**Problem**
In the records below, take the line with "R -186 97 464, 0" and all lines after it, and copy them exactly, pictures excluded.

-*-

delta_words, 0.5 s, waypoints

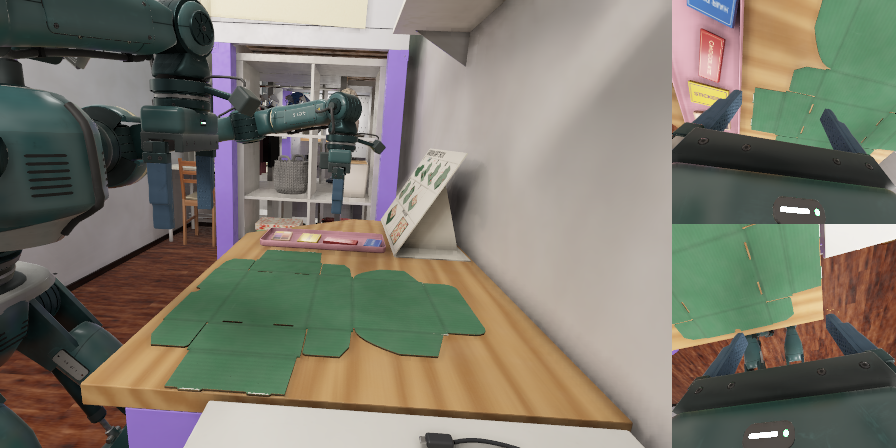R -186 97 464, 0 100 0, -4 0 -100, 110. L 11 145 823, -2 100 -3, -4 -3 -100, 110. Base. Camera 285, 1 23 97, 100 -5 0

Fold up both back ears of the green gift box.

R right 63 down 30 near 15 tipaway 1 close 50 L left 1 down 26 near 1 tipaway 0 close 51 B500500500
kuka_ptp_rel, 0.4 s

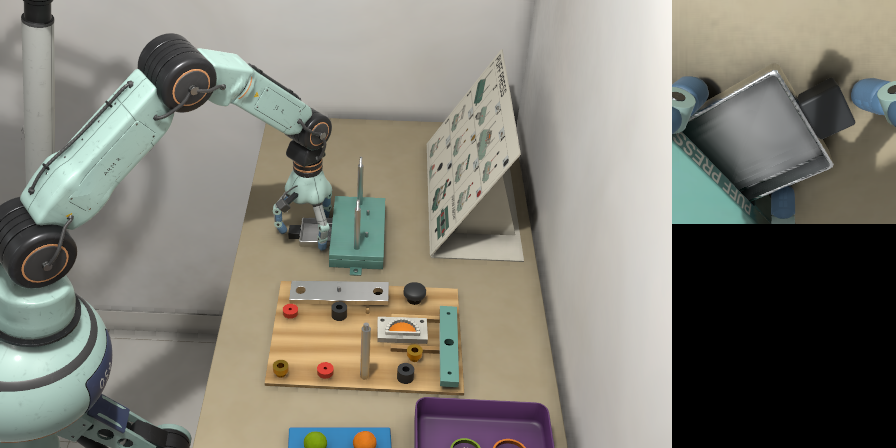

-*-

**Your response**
R -186 97 464, 0 100 0, -4 0 -100, 110. L 11 145 823, -2 100 -3, -4 -3 -100, 110. Base. Camera 285, 1 23 97, 100 -5 0

Fold up both back ears of the green gift box.

R right 63 down 30 near 15 tipaway 1 close 50 L left 1 down 26 near 1 tipaway 0 close 51 B500500500
kuka_ptp_rel, 0.4 s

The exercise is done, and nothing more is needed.